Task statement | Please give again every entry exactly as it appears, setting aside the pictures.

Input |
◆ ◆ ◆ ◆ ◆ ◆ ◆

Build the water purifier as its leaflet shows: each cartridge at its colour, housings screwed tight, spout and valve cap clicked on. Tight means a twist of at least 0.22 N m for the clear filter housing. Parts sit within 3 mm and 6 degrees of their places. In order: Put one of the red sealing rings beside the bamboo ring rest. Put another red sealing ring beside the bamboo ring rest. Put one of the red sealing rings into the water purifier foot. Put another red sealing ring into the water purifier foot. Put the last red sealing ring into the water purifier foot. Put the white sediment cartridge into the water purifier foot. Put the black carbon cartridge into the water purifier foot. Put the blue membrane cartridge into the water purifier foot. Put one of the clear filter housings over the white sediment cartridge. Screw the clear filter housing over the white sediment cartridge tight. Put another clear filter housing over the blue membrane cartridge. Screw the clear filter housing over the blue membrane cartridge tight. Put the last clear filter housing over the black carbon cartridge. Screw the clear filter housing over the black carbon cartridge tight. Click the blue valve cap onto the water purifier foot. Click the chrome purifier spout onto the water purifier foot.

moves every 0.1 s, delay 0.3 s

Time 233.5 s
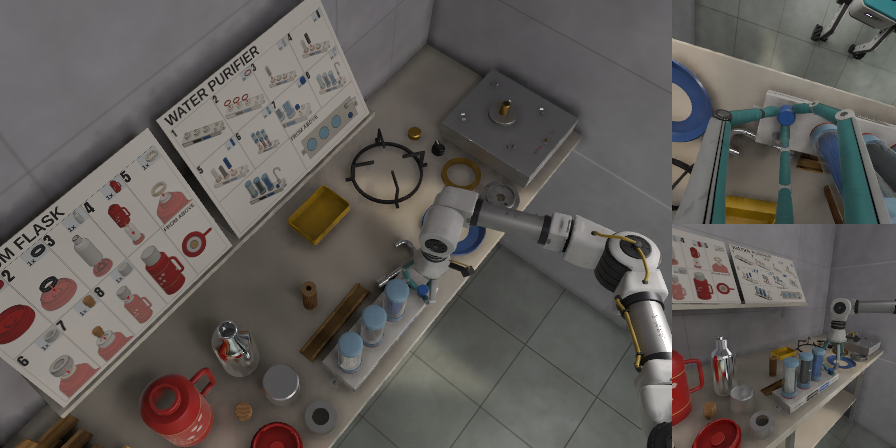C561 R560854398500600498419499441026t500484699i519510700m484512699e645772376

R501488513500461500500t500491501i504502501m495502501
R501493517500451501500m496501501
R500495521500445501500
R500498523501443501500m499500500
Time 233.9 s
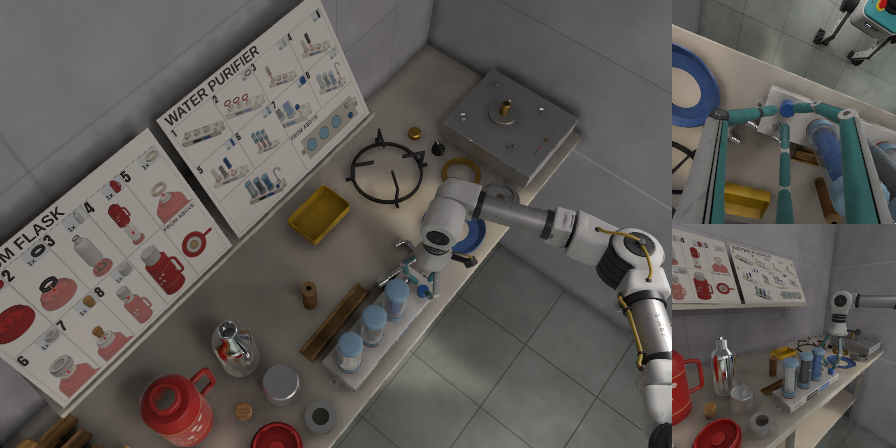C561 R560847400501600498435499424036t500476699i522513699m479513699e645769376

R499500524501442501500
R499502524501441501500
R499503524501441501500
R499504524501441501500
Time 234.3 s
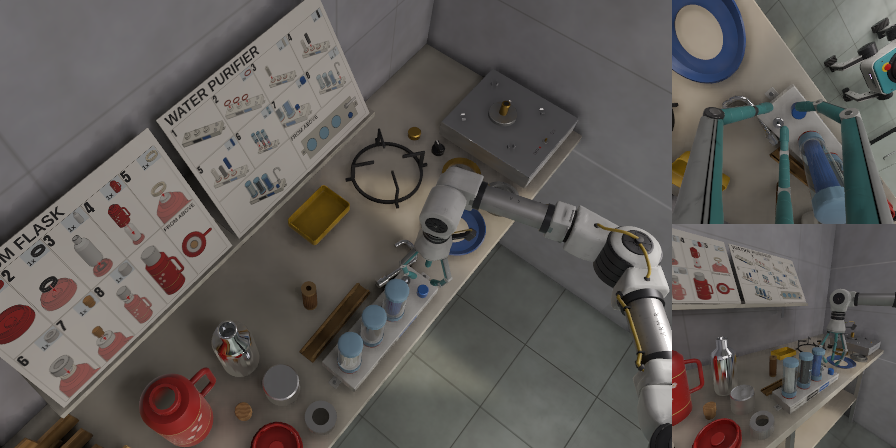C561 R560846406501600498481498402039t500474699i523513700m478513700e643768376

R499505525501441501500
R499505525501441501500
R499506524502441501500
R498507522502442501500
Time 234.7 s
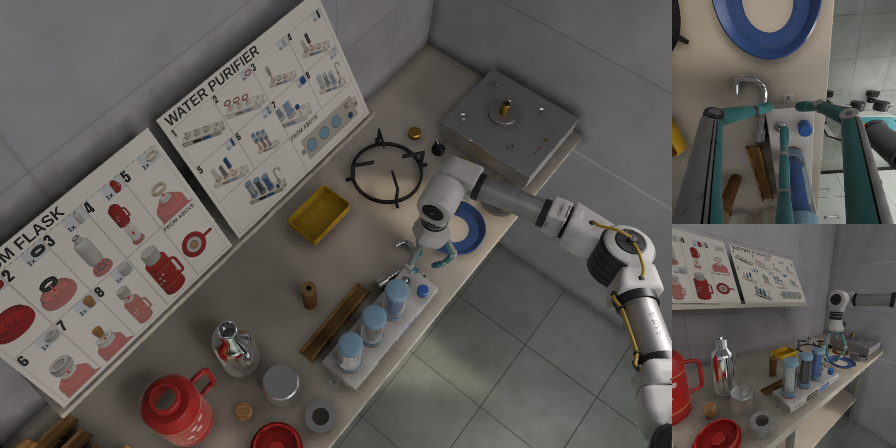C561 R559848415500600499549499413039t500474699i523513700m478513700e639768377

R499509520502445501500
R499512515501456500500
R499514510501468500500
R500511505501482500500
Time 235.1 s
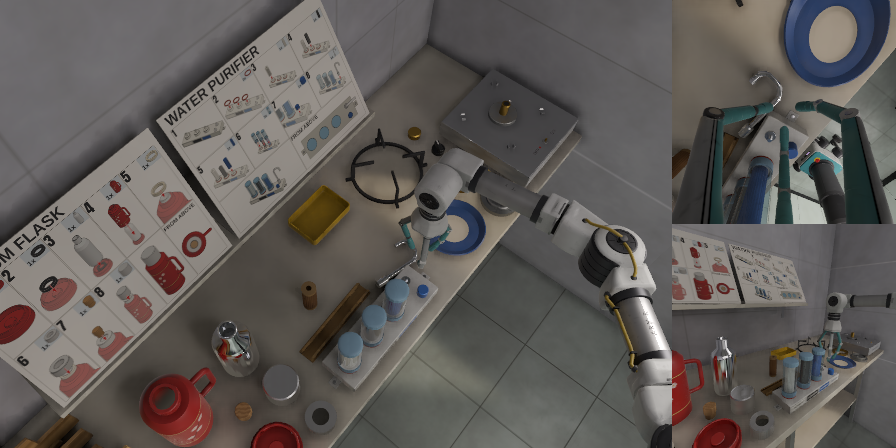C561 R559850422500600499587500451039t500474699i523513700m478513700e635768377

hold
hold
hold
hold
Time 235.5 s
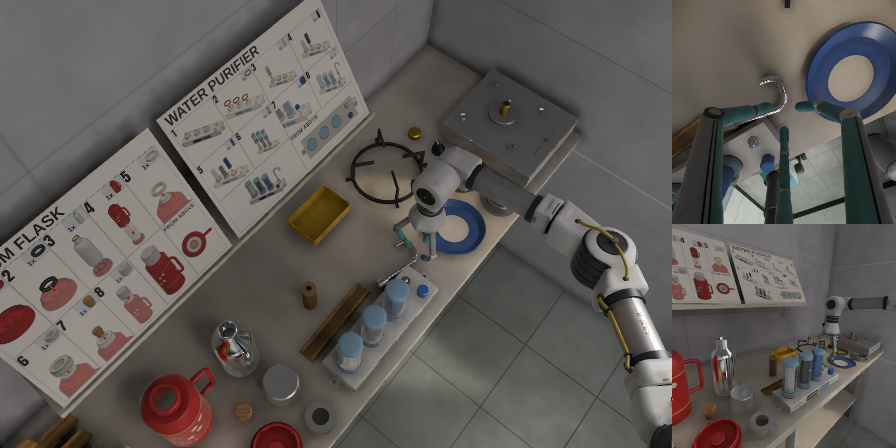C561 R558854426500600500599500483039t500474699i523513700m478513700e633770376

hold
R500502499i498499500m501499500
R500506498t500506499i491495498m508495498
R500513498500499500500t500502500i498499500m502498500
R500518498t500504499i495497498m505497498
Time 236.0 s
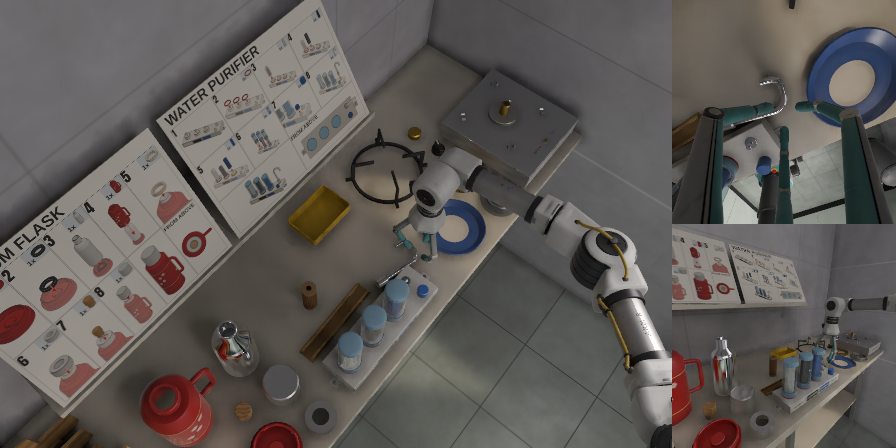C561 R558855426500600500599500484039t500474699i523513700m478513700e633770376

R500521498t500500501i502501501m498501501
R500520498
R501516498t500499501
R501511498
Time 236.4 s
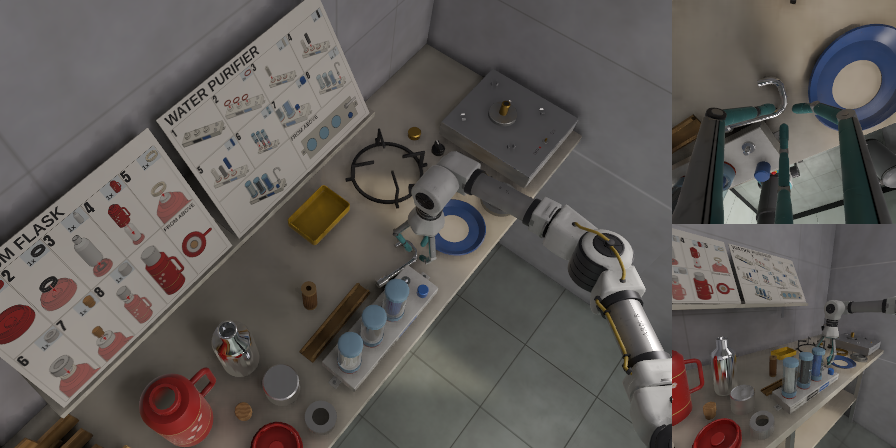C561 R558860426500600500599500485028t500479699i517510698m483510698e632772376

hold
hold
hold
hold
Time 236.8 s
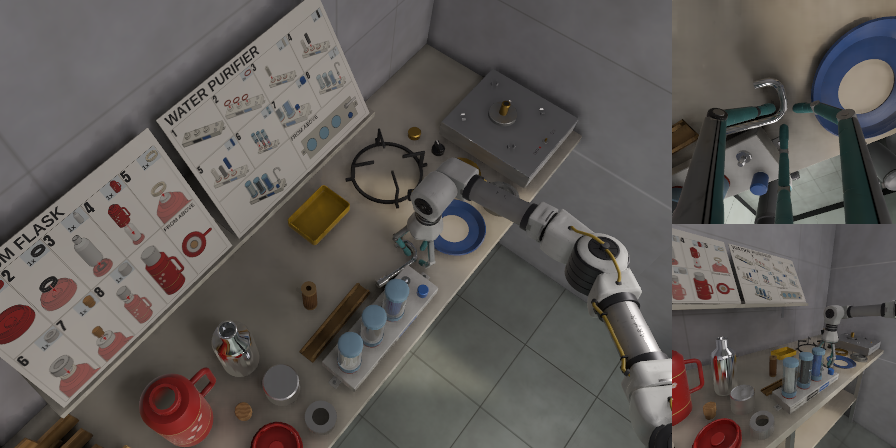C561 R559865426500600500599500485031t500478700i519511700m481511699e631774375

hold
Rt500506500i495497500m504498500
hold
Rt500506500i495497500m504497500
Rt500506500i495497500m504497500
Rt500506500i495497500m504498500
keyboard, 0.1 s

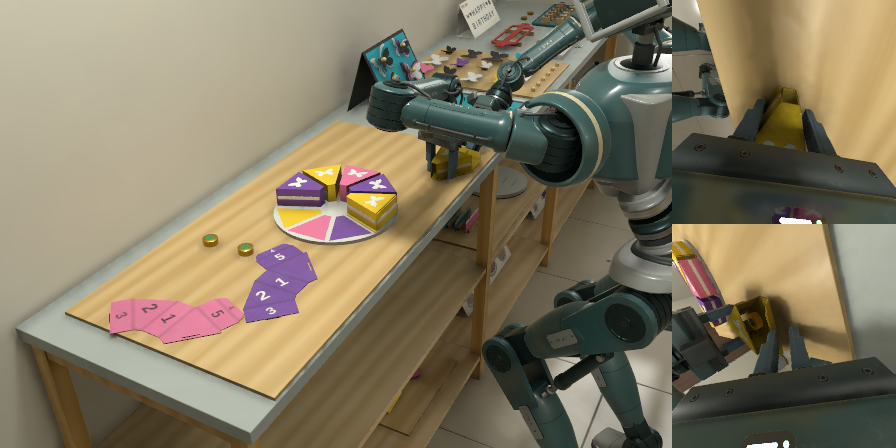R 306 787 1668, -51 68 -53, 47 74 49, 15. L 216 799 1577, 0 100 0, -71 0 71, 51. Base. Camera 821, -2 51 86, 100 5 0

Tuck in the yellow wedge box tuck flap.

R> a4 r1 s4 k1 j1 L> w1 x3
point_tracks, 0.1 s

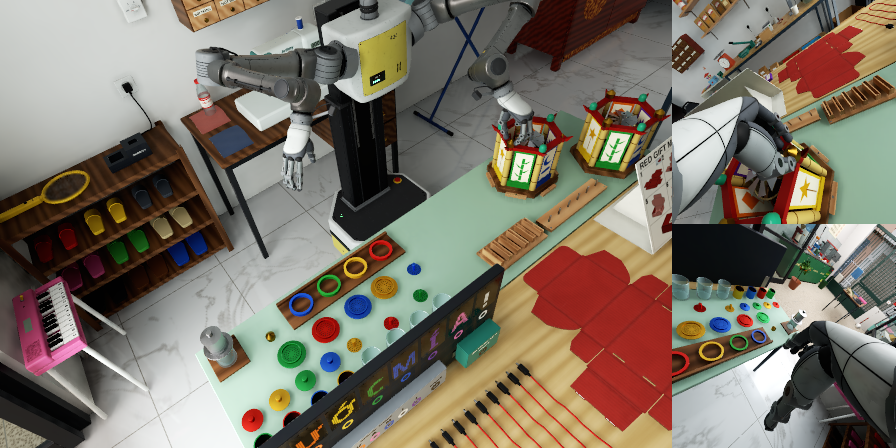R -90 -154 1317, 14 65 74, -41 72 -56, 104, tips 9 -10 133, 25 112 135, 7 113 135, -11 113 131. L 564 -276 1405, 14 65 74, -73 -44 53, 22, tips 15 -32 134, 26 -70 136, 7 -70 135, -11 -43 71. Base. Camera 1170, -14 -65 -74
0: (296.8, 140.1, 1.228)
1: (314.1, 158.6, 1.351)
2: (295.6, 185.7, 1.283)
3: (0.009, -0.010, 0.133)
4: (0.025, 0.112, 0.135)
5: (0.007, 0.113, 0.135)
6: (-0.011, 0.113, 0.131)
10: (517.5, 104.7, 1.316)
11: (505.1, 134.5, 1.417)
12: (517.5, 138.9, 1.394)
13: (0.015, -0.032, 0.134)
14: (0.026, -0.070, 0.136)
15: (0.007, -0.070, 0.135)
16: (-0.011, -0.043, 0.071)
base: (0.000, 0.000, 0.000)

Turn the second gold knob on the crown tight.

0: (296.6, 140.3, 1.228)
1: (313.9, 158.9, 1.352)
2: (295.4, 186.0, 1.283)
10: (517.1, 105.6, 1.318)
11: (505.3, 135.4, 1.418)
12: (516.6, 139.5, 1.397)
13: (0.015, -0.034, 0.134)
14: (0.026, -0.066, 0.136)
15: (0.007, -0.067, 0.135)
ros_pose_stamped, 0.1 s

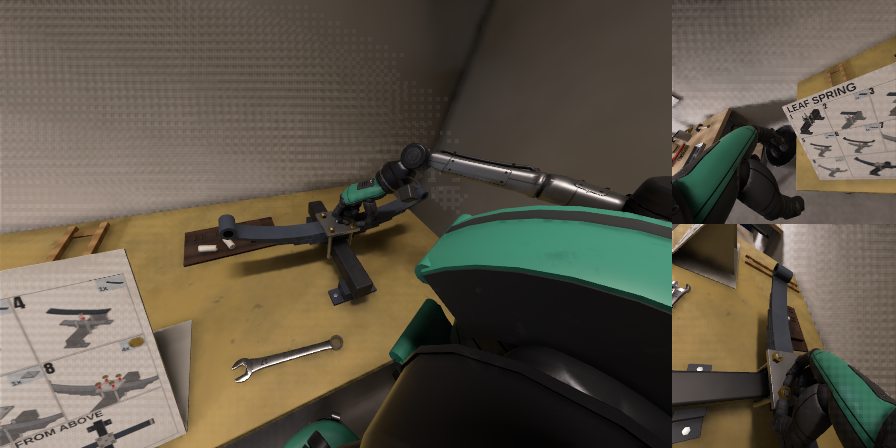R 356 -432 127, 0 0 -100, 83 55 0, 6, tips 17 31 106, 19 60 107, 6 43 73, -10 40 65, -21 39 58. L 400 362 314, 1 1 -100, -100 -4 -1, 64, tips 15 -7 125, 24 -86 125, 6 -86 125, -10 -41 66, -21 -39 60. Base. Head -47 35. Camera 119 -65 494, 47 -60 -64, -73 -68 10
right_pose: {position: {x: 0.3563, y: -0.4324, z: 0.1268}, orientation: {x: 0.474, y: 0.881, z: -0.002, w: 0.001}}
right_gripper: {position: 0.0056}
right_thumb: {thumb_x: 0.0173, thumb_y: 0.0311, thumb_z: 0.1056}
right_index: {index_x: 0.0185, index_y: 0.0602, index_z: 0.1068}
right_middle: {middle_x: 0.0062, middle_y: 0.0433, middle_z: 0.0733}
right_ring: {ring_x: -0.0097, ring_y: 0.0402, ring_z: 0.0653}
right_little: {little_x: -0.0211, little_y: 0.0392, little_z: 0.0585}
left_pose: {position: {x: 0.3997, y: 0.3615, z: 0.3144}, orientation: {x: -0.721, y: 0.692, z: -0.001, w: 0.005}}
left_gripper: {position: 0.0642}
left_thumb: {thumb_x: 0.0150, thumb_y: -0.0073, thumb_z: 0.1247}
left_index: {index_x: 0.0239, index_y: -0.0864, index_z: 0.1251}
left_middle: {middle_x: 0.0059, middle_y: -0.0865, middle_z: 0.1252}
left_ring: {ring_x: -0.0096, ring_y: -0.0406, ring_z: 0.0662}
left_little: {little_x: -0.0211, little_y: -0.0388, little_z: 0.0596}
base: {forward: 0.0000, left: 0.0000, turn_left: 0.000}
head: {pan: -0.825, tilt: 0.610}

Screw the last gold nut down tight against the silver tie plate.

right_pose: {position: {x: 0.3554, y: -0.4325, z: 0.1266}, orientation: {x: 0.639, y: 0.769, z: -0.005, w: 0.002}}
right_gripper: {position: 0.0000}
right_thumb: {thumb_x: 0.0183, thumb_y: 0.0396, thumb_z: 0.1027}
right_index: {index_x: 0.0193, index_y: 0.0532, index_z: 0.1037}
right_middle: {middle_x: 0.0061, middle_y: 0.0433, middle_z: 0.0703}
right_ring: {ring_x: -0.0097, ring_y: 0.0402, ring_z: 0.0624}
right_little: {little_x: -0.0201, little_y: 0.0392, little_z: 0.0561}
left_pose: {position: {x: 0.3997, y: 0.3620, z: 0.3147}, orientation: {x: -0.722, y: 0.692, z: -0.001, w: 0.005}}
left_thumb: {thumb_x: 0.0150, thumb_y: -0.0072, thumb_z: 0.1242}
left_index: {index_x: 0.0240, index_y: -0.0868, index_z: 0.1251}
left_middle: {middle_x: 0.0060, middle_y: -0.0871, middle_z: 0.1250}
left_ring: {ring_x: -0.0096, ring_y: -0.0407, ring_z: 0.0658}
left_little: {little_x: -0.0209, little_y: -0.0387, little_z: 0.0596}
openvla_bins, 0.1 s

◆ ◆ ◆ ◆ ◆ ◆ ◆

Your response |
Build the water purifier as its leaflet shows: each cartridge at its colour, housings screwed tight, spout and valve cap clicked on. Tight means a twist of at least 0.22 N m for the clear filter housing. Parts sit within 3 mm and 6 degrees of their places. In order: Put one of the red sealing rings beside the bamboo ring rest. Put another red sealing ring beside the bamboo ring rest. Put one of the red sealing rings into the water purifier foot. Put another red sealing ring into the water purifier foot. Put the last red sealing ring into the water purifier foot. Put the white sediment cartridge into the water purifier foot. Put the black carbon cartridge into the water purifier foot. Put the blue membrane cartridge into the water purifier foot. Put one of the clear filter housings over the white sediment cartridge. Screw the clear filter housing over the white sediment cartridge tight. Put another clear filter housing over the blue membrane cartridge. Screw the clear filter housing over the blue membrane cartridge tight. Put the last clear filter housing over the black carbon cartridge. Screw the clear filter housing over the black carbon cartridge tight. Click the blue valve cap onto the water purifier foot. Click the chrome purifier spout onto the water purifier foot.

moves every 0.1 s, delay 0.3 s

Time 233.5 s
C561 R560854398500600498419499441026t500484699i519510700m484512699e645772376

R501488513500461500500t500491501i504502501m495502501
R501493517500451501500m496501501
R500495521500445501500
R500498523501443501500m499500500
Time 233.9 s
C561 R560847400501600498435499424036t500476699i522513699m479513699e645769376

R499500524501442501500
R499502524501441501500
R499503524501441501500
R499504524501441501500
Time 234.3 s
C561 R560846406501600498481498402039t500474699i523513700m478513700e643768376

R499505525501441501500
R499505525501441501500
R499506524502441501500
R498507522502442501500
Time 234.7 s
C561 R559848415500600499549499413039t500474699i523513700m478513700e639768377

R499509520502445501500
R499512515501456500500
R499514510501468500500
R500511505501482500500
Time 235.1 s
C561 R559850422500600499587500451039t500474699i523513700m478513700e635768377

hold
hold
hold
hold
Time 235.5 s
C561 R558854426500600500599500483039t500474699i523513700m478513700e633770376

hold
R500502499i498499500m501499500
R500506498t500506499i491495498m508495498
R500513498500499500500t500502500i498499500m502498500
R500518498t500504499i495497498m505497498
Time 236.0 s
C561 R558855426500600500599500484039t500474699i523513700m478513700e633770376

R500521498t500500501i502501501m498501501
R500520498
R501516498t500499501
R501511498
Time 236.4 s
C561 R558860426500600500599500485028t500479699i517510698m483510698e632772376

hold
hold
hold
hold
Time 236.8 s
C561 R559865426500600500599500485031t500478700i519511700m481511699e631774375

hold
Rt500506500i495497500m504498500
hold
Rt500506500i495497500m504497500
Rt500506500i495497500m504497500
Rt500506500i495497500m504498500
keyboard, 0.1 s

R 306 787 1668, -51 68 -53, 47 74 49, 15. L 216 799 1577, 0 100 0, -71 0 71, 51. Base. Camera 821, -2 51 86, 100 5 0

Tuck in the yellow wedge box tuck flap.

R> a4 r1 s4 k1 j1 L> w1 x3
point_tracks, 0.1 s

R -90 -154 1317, 14 65 74, -41 72 -56, 104, tips 9 -10 133, 25 112 135, 7 113 135, -11 113 131. L 564 -276 1405, 14 65 74, -73 -44 53, 22, tips 15 -32 134, 26 -70 136, 7 -70 135, -11 -43 71. Base. Camera 1170, -14 -65 -74
0: (296.8, 140.1, 1.228)
1: (314.1, 158.6, 1.351)
2: (295.6, 185.7, 1.283)
3: (0.009, -0.010, 0.133)
4: (0.025, 0.112, 0.135)
5: (0.007, 0.113, 0.135)
6: (-0.011, 0.113, 0.131)
10: (517.5, 104.7, 1.316)
11: (505.1, 134.5, 1.417)
12: (517.5, 138.9, 1.394)
13: (0.015, -0.032, 0.134)
14: (0.026, -0.070, 0.136)
15: (0.007, -0.070, 0.135)
16: (-0.011, -0.043, 0.071)
base: (0.000, 0.000, 0.000)

Turn the second gold knob on the crown tight.

0: (296.6, 140.3, 1.228)
1: (313.9, 158.9, 1.352)
2: (295.4, 186.0, 1.283)
10: (517.1, 105.6, 1.318)
11: (505.3, 135.4, 1.418)
12: (516.6, 139.5, 1.397)
13: (0.015, -0.034, 0.134)
14: (0.026, -0.066, 0.136)
15: (0.007, -0.067, 0.135)
ros_pose_stamped, 0.1 s

R 356 -432 127, 0 0 -100, 83 55 0, 6, tips 17 31 106, 19 60 107, 6 43 73, -10 40 65, -21 39 58. L 400 362 314, 1 1 -100, -100 -4 -1, 64, tips 15 -7 125, 24 -86 125, 6 -86 125, -10 -41 66, -21 -39 60. Base. Head -47 35. Camera 119 -65 494, 47 -60 -64, -73 -68 10
right_pose: {position: {x: 0.3563, y: -0.4324, z: 0.1268}, orientation: {x: 0.474, y: 0.881, z: -0.002, w: 0.001}}
right_gripper: {position: 0.0056}
right_thumb: {thumb_x: 0.0173, thumb_y: 0.0311, thumb_z: 0.1056}
right_index: {index_x: 0.0185, index_y: 0.0602, index_z: 0.1068}
right_middle: {middle_x: 0.0062, middle_y: 0.0433, middle_z: 0.0733}
right_ring: {ring_x: -0.0097, ring_y: 0.0402, ring_z: 0.0653}
right_little: {little_x: -0.0211, little_y: 0.0392, little_z: 0.0585}
left_pose: {position: {x: 0.3997, y: 0.3615, z: 0.3144}, orientation: {x: -0.721, y: 0.692, z: -0.001, w: 0.005}}
left_gripper: {position: 0.0642}
left_thumb: {thumb_x: 0.0150, thumb_y: -0.0073, thumb_z: 0.1247}
left_index: {index_x: 0.0239, index_y: -0.0864, index_z: 0.1251}
left_middle: {middle_x: 0.0059, middle_y: -0.0865, middle_z: 0.1252}
left_ring: {ring_x: -0.0096, ring_y: -0.0406, ring_z: 0.0662}
left_little: {little_x: -0.0211, little_y: -0.0388, little_z: 0.0596}
base: {forward: 0.0000, left: 0.0000, turn_left: 0.000}
head: {pan: -0.825, tilt: 0.610}

Screw the last gold nut down tight against the silver tie plate.

right_pose: {position: {x: 0.3554, y: -0.4325, z: 0.1266}, orientation: {x: 0.639, y: 0.769, z: -0.005, w: 0.002}}
right_gripper: {position: 0.0000}
right_thumb: {thumb_x: 0.0183, thumb_y: 0.0396, thumb_z: 0.1027}
right_index: {index_x: 0.0193, index_y: 0.0532, index_z: 0.1037}
right_middle: {middle_x: 0.0061, middle_y: 0.0433, middle_z: 0.0703}
right_ring: {ring_x: -0.0097, ring_y: 0.0402, ring_z: 0.0624}
right_little: {little_x: -0.0201, little_y: 0.0392, little_z: 0.0561}
left_pose: {position: {x: 0.3997, y: 0.3620, z: 0.3147}, orientation: {x: -0.722, y: 0.692, z: -0.001, w: 0.005}}
left_thumb: {thumb_x: 0.0150, thumb_y: -0.0072, thumb_z: 0.1242}
left_index: {index_x: 0.0240, index_y: -0.0868, index_z: 0.1251}
left_middle: {middle_x: 0.0060, middle_y: -0.0871, middle_z: 0.1250}
left_ring: {ring_x: -0.0096, ring_y: -0.0407, ring_z: 0.0658}
left_little: {little_x: -0.0209, little_y: -0.0387, little_z: 0.0596}
openvla_bins, 0.1 s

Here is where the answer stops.